Un posible acuerdo entre Apple e Intel para fabricar parte de los chips de la firma de Cupertino podría tener un efecto inmediato sobre toda la industria de equipos para semiconductores. Esa es la tesis que recoge un análisis de Bank of America, citado por medios neerlandeses, que calcula que Intel podría llegar a invertir hasta 4.600 millones de euros en maquinaria de ASML si ese contrato incluye también los chips del iPhone. Por ahora no hay confirmación oficial de Apple ni de Intel, pero la hipótesis ya está moviendo expectativas en el sector.
Según ese análisis, el pacto entre ambas compañías podría alcanzar un valor de unos 10.000 millones de dólares. La posibilidad se había dejado caer primero en medios chinos y más tarde fue recogida por The Wall Street Journal, que habló de un acuerdo preliminar tras más de un año de negociaciones. Sin embargo, siguen sin conocerse los detalles clave. No está claro qué tecnología usaría Apple ni qué productos concretos terminaría fabricando Intel.

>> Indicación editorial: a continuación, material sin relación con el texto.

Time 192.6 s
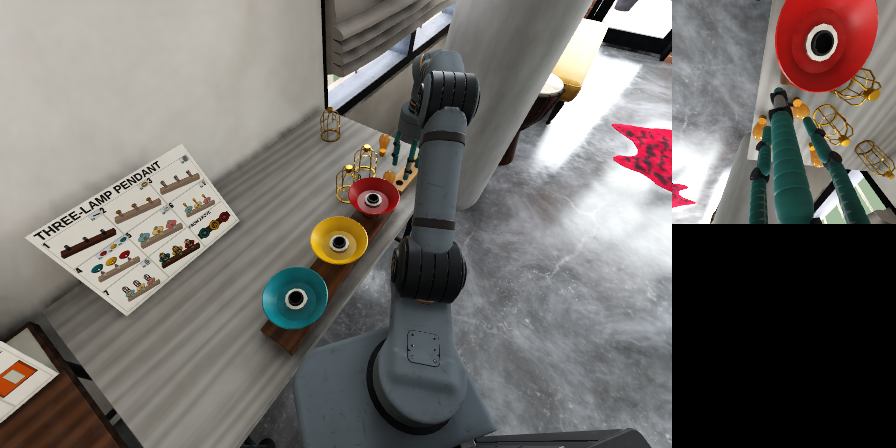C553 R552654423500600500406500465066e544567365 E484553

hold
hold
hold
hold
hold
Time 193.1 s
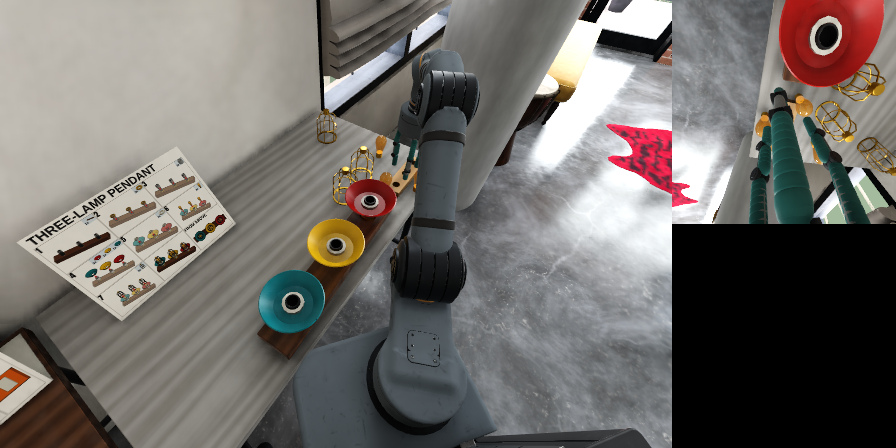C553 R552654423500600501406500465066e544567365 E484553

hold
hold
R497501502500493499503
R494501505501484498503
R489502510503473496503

La cuestión más interesante para el mercado está en los proveedores de equipos. ASML sería una de las grandes beneficiadas porque es el único fabricante de máquinas EUV, esenciales para producir chips de última generación. Bank of America estima que, en un escenario estándar, Intel podría cursar pedidos por unos 1.800 millones de euros. Si el acuerdo se amplía al iPhone, la cifra subiría hasta los 4.600 millones, ya que Intel necesitaría unas 15 máquinas EUV adicionales.
El otro nombre que aparece en el informe es BE Semiconductor Industries, más conocida como BESI. En este caso, el impulso vendría por el lado del encapsulado y el hybrid bonding, un área donde Intel lleva tiempo intentando ganar protagonismo. Si Apple no solo encargara fabricación, sino también servicios de packaging, Intel podría elevar de forma notable sus pedidos de este tipo de máquinas.

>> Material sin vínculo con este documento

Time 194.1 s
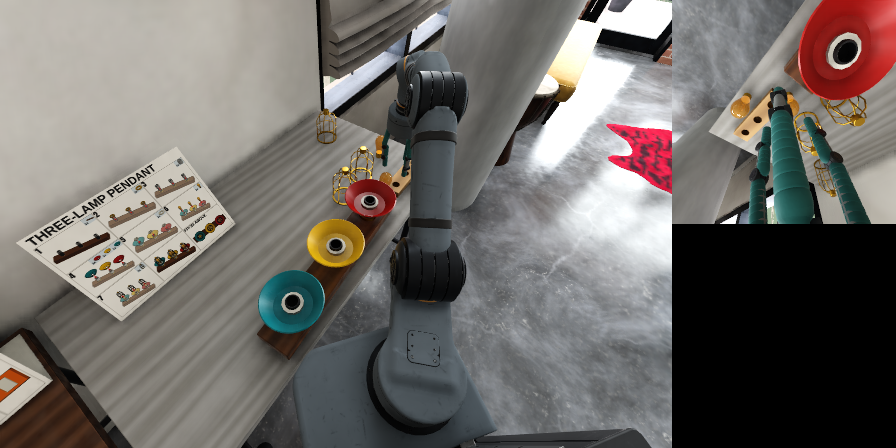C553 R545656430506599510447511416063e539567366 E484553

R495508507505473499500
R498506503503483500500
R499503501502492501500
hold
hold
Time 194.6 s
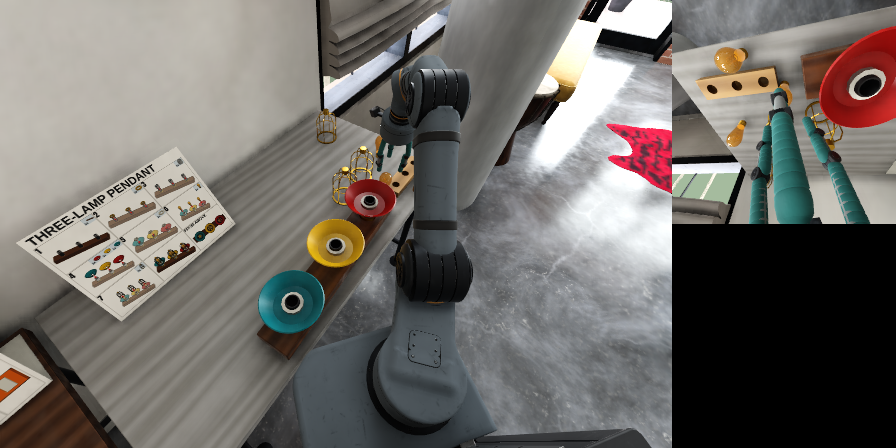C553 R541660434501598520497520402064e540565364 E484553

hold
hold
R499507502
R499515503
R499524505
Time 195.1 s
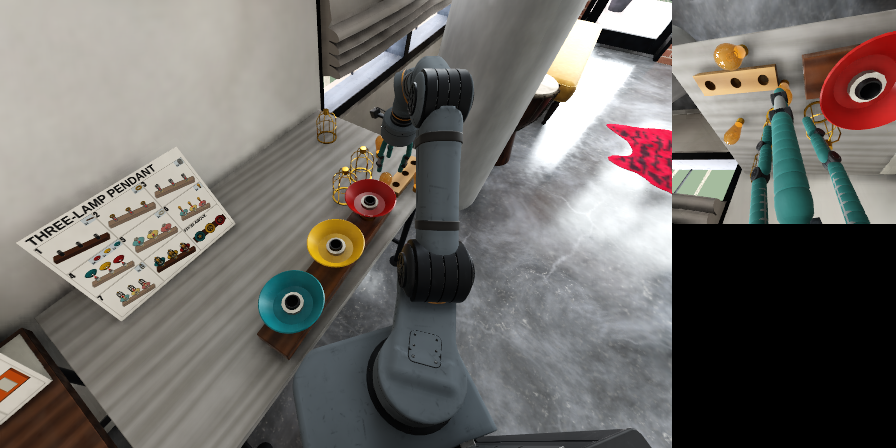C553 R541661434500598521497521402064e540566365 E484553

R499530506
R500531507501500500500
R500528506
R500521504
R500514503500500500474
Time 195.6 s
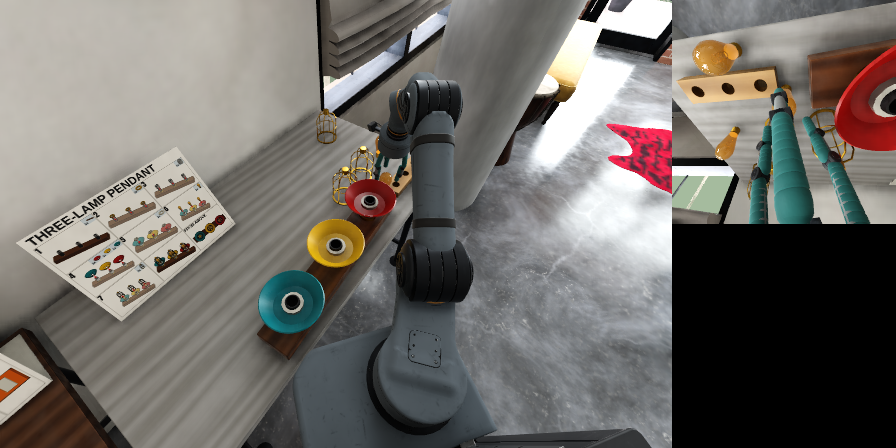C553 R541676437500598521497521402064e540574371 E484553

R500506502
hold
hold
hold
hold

Bank of America calcula que, si el contrato incluye productos ligados al iPhone, Intel podría llegar a necesitar 182 máquinas de hybrid bonding de BESI. Sin el iPhone dentro de la ecuación, el volumen bajaría de forma drástica hasta unas 15 unidades. La diferencia es enorme y ayuda a entender por qué el mercado mira con tanta atención este posible acuerdo. No se trata solo de un cliente nuevo para Intel, sino de una posible reorganización de capacidad en nodos avanzados y en etapas críticas del ensamblado.

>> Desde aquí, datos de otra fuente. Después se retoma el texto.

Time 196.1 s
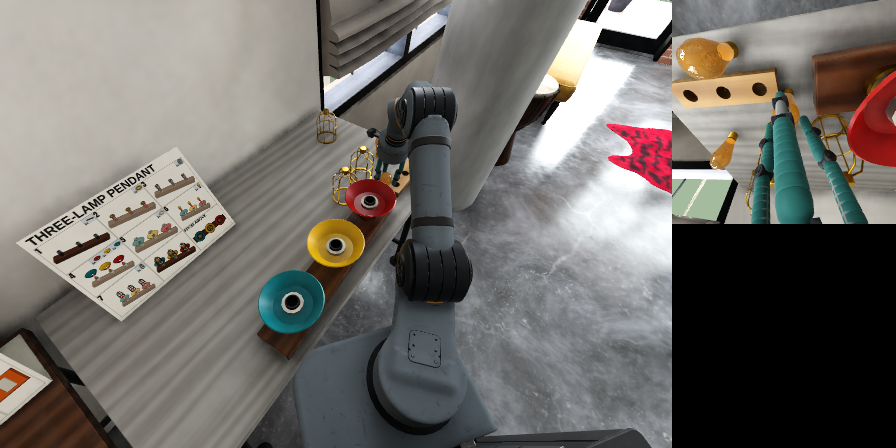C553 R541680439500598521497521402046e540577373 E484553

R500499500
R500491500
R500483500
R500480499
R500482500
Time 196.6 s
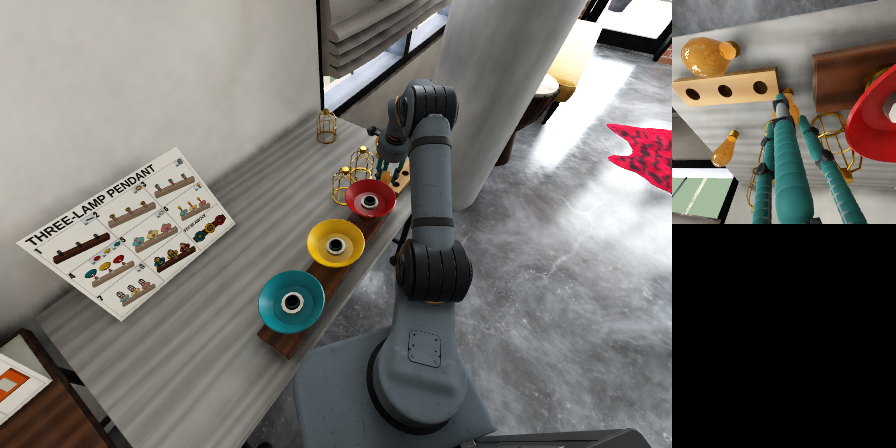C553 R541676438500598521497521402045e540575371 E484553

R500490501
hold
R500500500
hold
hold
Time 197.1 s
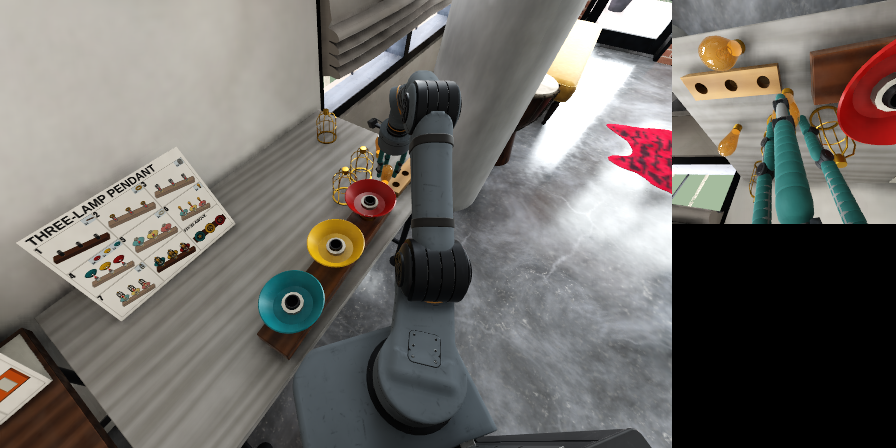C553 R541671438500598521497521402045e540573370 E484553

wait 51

El contexto también importa. Apple depende hoy principalmente de TSMC para sus chips, así que cualquier movimiento hacia Intel tendría una lectura estratégica además de industrial. Para Intel supondría un espaldarazo a su negocio de fundición. Para Apple, una vía extra de suministro. Y para fabricantes como ASML o BESI, una oportunidad de ventas de gran tamaño.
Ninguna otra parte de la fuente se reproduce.